Monday, March 22, 2010

Negar-Nigger-Niggra-Colored-Negro-Black-African American-Negro?: The 2010 U.S. Census and the Evolution of an Appellation

So the big day finally arrived! For some reason, my children have been anticipating the arrival of the 2010 census form like Christmas. They found out that the census is only taken every ten years, and their schools and television commercials have been hyping it up so much that they saw it as a big cultural and societal event.

So, my wife filled out our part, person one and person two. She put herself first on the form, but it’s all good. Then she passed the form to my son so he could fill in the information for person three. And it went well until he got to the choices for race.

He read off the choices: “African American, Black, Negro. Negro? Wait a minute. Which block do I check?”

I informed him that he should just check that box and move on so his sister could fill out her section, but he refused to move on. Indignantly he said, “I’m African American. I’ll accept Black. But I’m not a Negro. If I check this box, I’m agreeing that I am indeed a Negro.”

Now, I’ve been looking on from the periphery at the whole controversy about “Negro” being included on the census. I haven’t paid very much attention to it, though, because it didn’t seem that much of a big deal. Keep in mind, two weeks or so ago I was called a nigger by a student, so Negro pales in comparison.

But can someone tell me what’s so wrong about the term Negro? And I am aware of the negative connotations surrounding the word; however, that does not mean I understand even after my son explained to me that when he hears the word, his mind automatically conjures up images of a servile, obsequious figure, debasing themselves so that they might receive favor. He says this is not what he seeks to be, and this is not what I’ve taught him up, so he does not understand why I do not understand why he objects so strongly to the word.

But at one time, even within my lifetime, Negro was the acceptable term used for African Americans. Is it generational?


I wonder what those “twenty or something odd Negars” dropped off by the Dutch slaver at Jamestown, Virginia, in 1619, and who were counted as part of the census the following year, thought of being referred to as Negars?

Perhaps because they were Africans, and as such, still held a memory of a homeland, a village, a place, a history—an identity, they resented being referred to as Negars. But then again, the term Negar simply meant black, so they might have accepted it without thought. Nevertheless, they did not possess the power or influence—the agency--to determine the term by which they would be referred.

And only within the crucible of slavery would the term Negar be bastardized to nigger, and because meaning is not inherent in language, the first blacks to be referred to as nigger probably did not think nothing of it at all, but after hundreds of years of degradation and dehumanization, black folk began to attach their treatment and their condition to the word, and the word began to gather the power and negativity still associated with it even until the current day.

I imagine, though, at some time somebody protested against the use of the word because in those old newsreel films and film footage taken of whites in the 1950’s and 1960’s, those “proper” whites who considered themselves more well-bred and genteel began to use “niggra” in place of “nigger” although I’m not quite sure of the actual difference it made; the semantics remained constant.

But as African Americans gained power and influence, where we could we began to define ourselves and part and parcel of defining ourselves was insisting that neither of those terms, nigger or niggra, be used in referring to us. I’m not certain which came first, colored or negro, or if they were even used simultaneously; I do, however, remember be referred to as both. In fact, until my eighty-five year grandmother died last year, she preferred the term colored.

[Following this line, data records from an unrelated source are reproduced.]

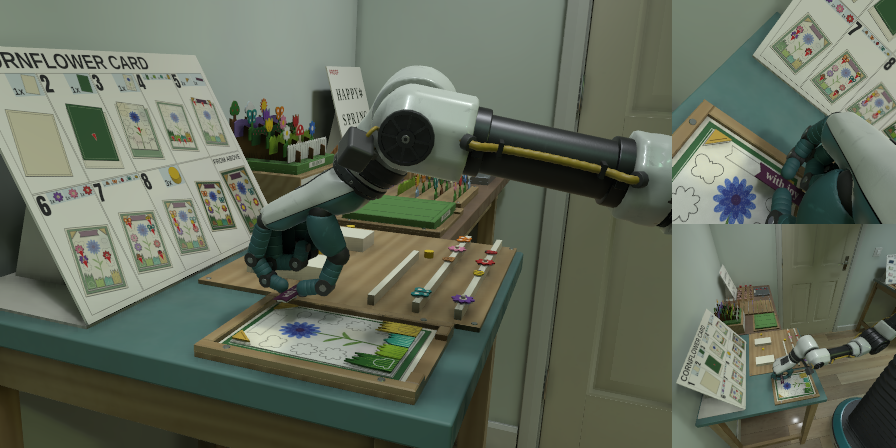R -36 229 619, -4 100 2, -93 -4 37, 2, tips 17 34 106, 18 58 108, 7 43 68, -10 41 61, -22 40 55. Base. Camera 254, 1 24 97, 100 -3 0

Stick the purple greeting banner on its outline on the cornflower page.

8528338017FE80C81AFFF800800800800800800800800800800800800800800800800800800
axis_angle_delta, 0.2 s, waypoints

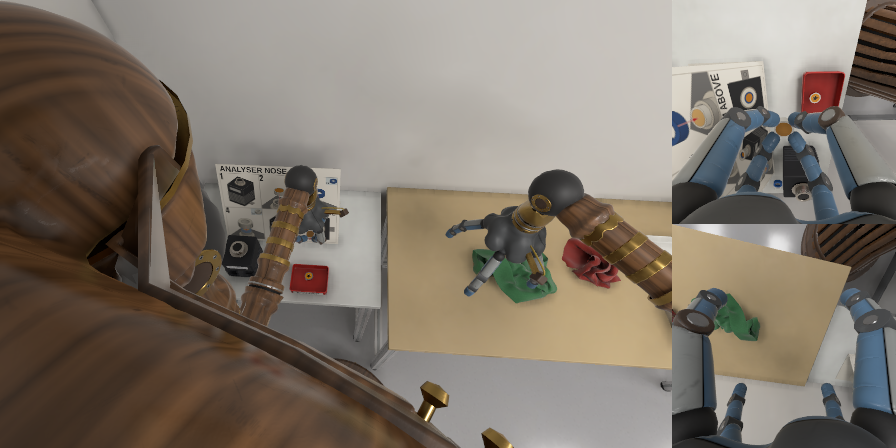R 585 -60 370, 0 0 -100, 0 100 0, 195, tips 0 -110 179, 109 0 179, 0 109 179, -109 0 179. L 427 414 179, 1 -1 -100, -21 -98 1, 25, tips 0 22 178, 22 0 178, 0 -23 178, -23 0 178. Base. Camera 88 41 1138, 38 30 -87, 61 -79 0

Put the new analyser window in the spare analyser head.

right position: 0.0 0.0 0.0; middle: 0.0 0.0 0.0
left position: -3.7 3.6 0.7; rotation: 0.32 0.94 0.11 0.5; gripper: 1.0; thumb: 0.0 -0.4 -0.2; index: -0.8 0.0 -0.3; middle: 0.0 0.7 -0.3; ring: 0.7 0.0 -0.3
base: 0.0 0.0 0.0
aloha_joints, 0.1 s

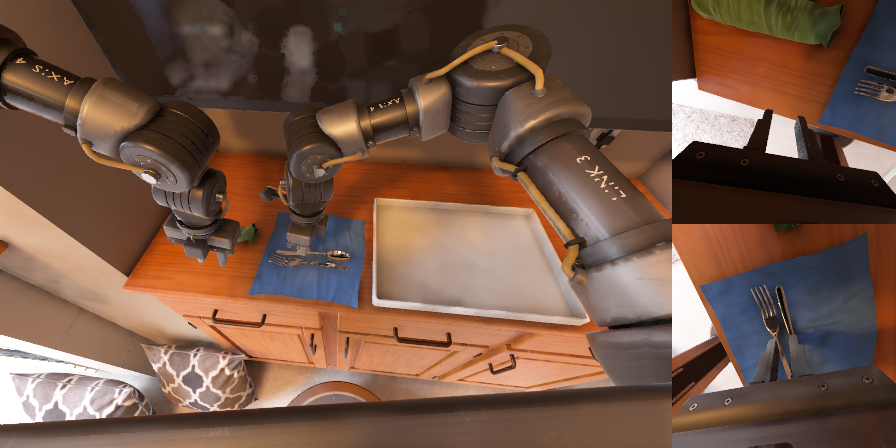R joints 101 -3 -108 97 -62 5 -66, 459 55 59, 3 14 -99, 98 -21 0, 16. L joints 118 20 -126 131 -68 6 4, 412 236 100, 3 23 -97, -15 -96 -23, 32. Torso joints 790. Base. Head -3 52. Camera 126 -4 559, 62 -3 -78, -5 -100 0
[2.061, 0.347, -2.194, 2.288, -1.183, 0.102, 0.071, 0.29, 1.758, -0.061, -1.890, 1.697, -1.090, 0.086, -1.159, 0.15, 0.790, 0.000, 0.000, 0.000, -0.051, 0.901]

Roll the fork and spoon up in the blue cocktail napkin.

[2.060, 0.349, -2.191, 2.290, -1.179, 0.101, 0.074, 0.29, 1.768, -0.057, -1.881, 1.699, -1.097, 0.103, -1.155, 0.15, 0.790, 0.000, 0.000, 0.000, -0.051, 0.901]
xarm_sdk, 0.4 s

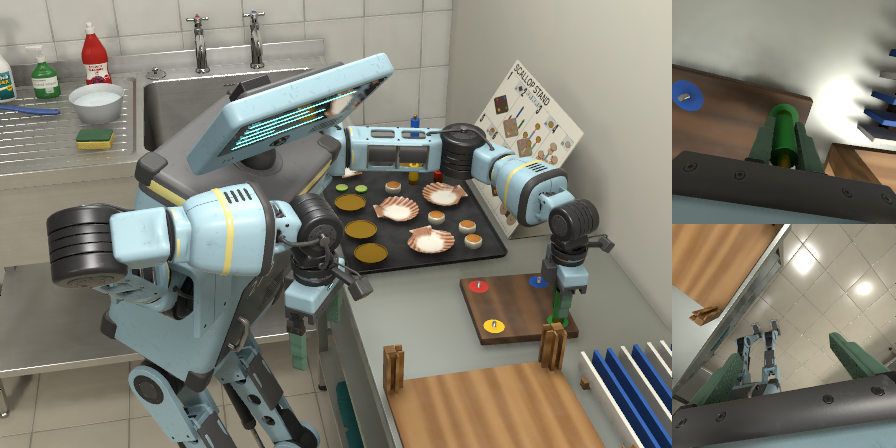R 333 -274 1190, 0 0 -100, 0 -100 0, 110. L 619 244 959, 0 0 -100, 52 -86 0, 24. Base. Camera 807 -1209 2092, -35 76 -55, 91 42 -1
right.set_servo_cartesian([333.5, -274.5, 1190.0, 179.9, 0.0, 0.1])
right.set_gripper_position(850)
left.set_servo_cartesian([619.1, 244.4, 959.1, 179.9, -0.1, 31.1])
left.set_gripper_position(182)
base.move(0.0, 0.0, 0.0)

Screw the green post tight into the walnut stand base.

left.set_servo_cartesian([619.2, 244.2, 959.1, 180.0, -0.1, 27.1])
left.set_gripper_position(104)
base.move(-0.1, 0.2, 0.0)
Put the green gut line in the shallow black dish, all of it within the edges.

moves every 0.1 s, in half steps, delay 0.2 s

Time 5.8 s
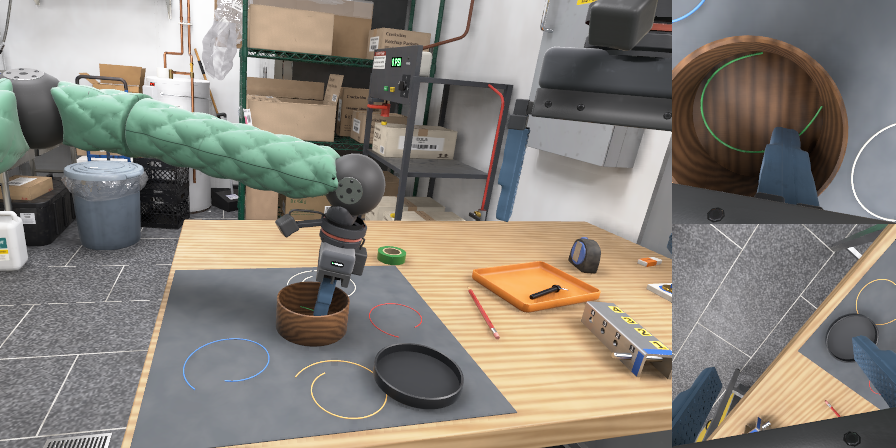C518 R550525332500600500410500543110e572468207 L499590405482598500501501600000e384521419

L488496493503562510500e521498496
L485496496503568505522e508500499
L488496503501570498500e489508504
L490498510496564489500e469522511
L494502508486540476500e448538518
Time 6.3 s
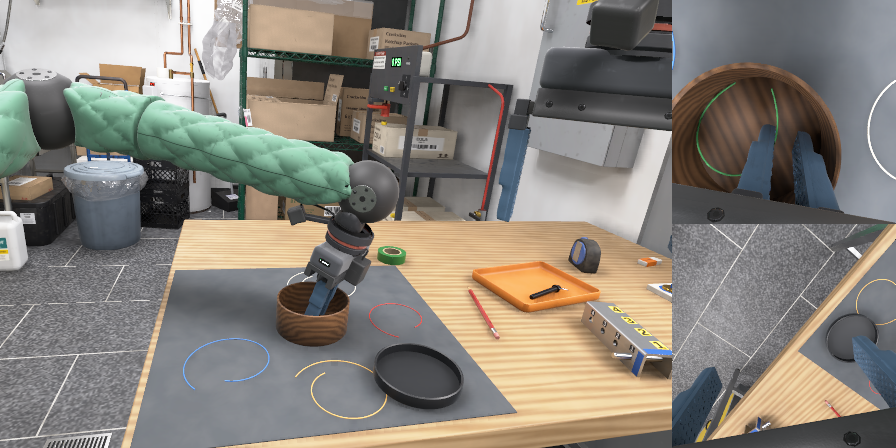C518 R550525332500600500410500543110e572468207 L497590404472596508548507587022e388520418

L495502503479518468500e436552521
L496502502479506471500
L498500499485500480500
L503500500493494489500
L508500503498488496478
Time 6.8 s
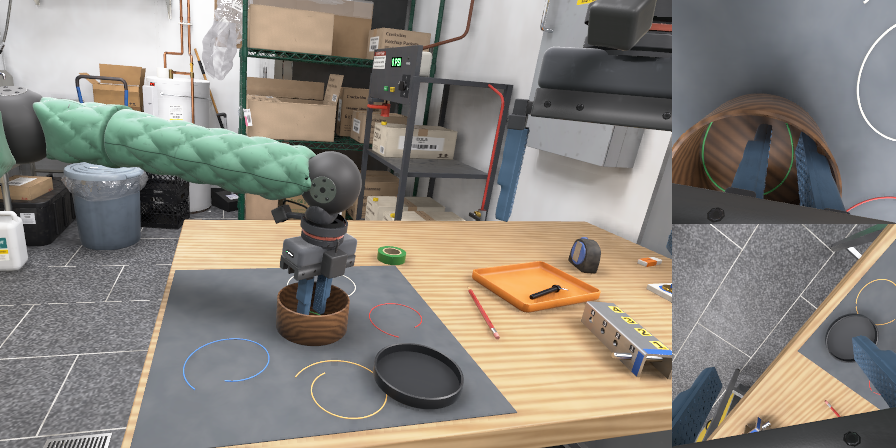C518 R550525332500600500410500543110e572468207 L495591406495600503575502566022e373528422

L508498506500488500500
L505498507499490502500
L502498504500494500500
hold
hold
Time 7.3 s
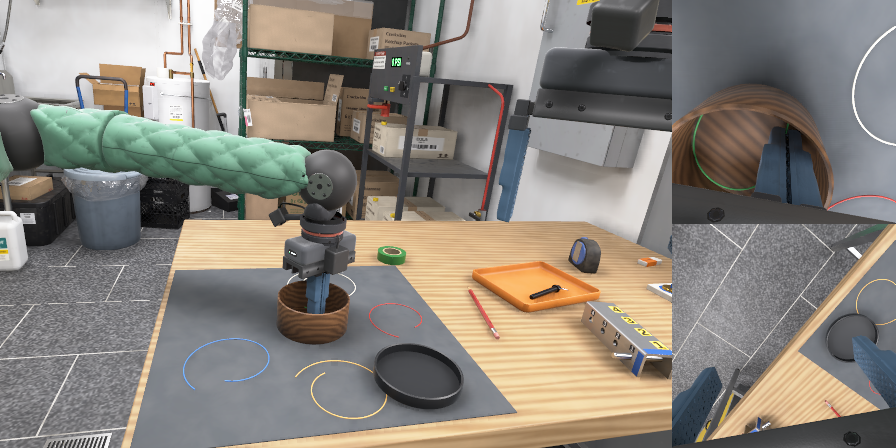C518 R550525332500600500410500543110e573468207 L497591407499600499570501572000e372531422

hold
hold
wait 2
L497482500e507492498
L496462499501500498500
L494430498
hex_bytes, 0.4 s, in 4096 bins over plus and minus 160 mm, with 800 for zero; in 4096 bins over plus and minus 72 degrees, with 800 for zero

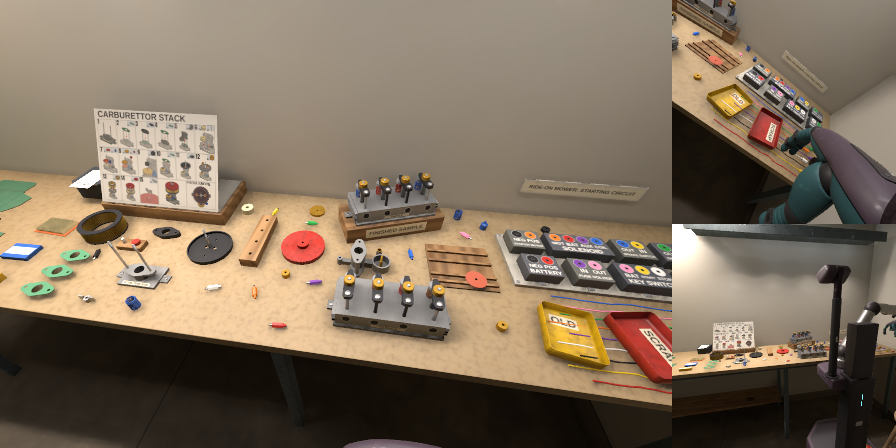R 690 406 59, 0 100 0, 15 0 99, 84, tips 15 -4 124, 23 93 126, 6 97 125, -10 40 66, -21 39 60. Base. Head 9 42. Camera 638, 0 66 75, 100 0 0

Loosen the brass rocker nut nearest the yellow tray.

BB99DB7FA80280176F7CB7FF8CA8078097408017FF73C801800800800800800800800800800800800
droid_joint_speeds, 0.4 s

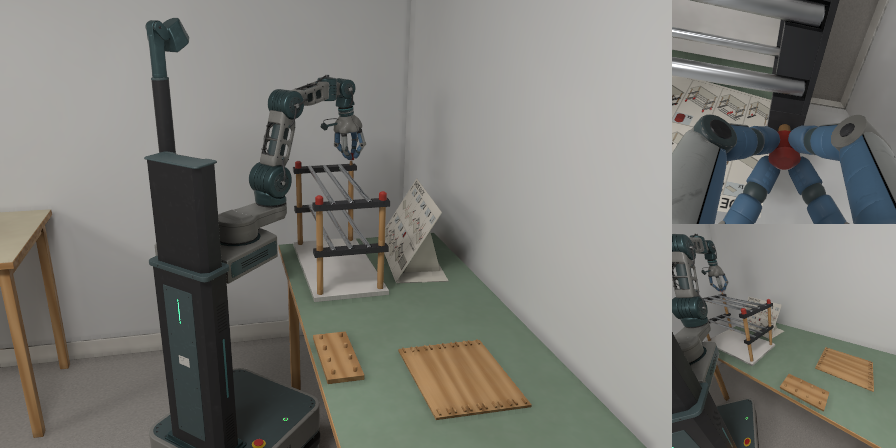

However, now even colored appears to be deemed derogatory. Take a look at the following clip. The reporter inadvertently uses the term “colored” in discussing the National Association for the Advancement of Colored People with NAACP chairman Ben Jealous. A few minutes later he feels the need, or maybe he was coerced, to come back and apologize:



I do remember the Black Power Movement of the late 1960’s and 1970’s rejecting the term Negro for the same reasons my son mentions in favor of the term Black, and that was what we were referred to most often when I was a child—Blacks. However, in the same instance, I remember reading or hearing a speech by Malcom X which pre-dates the Black Power Movement in which he stated that the proper term was Afro-American which, of course, became African American at some time or another.

But I don’t even recall being referred to as African American with any frequency or consistency or seeing it show up as a choice on paperwork until about the late 1980’s. Maybe I will pull out some of my old army paperwork from that time and check there.

But anyway, over the course of my lifetime, I have watched as we have gained the agency to determine who we are and what we should be called. But of course, African America is not a monolith. Every African American javascript:void(0)does not think the same way or share the same principles and/or convictions, so it is natural that we should differ in the meaning and import of the term Negro showing up on the census.

However, just as I explained to my son, what is most important is who and what you think you are and who and what you know yourself to be and what actions you take toward that ideal; your definition and determination of self is more important than the definition and determination of those outside forces.

So, perhaps in the spirit of self-definition and becoming and the memory of those who came previous, it would be best to simply check the box other and write in “Negar,” and then with our actions and deeds, show the world who we really are.